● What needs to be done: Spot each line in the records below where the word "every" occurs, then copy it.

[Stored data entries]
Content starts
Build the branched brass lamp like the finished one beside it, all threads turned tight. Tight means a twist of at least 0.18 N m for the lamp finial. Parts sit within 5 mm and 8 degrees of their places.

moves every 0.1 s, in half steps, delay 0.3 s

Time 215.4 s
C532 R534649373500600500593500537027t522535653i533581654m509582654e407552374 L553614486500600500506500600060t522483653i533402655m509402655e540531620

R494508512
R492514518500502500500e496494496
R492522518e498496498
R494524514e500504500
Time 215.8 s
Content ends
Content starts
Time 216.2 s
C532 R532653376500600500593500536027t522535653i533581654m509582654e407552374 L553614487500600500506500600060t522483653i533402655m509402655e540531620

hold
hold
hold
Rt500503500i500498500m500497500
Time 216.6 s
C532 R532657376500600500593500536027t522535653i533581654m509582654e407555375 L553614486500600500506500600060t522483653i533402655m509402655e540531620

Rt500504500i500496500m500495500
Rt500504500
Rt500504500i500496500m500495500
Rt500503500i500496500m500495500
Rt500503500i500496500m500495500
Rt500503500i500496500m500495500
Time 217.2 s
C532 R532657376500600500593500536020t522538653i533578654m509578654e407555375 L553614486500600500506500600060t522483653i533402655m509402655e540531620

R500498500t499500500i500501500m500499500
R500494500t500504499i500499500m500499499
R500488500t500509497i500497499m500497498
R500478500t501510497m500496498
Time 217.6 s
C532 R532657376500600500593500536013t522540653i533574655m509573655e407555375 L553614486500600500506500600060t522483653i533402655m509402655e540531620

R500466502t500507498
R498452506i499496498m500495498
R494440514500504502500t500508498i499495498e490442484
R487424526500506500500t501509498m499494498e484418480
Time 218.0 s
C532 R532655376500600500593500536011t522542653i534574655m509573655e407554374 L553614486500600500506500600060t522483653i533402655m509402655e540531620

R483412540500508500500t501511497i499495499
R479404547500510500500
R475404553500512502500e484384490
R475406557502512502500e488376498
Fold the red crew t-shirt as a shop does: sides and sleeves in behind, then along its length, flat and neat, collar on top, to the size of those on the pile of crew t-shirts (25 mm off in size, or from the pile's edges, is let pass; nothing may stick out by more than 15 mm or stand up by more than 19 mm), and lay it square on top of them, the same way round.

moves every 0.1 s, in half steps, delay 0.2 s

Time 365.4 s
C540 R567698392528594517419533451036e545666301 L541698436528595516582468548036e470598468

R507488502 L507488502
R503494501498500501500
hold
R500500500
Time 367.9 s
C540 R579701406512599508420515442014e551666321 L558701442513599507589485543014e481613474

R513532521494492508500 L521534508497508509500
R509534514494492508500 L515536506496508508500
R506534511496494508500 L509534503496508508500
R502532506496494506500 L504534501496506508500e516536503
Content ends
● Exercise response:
moves every 0.1 s, in half steps, delay 0.3 s
moves every 0.1 s, in half steps, delay 0.2 s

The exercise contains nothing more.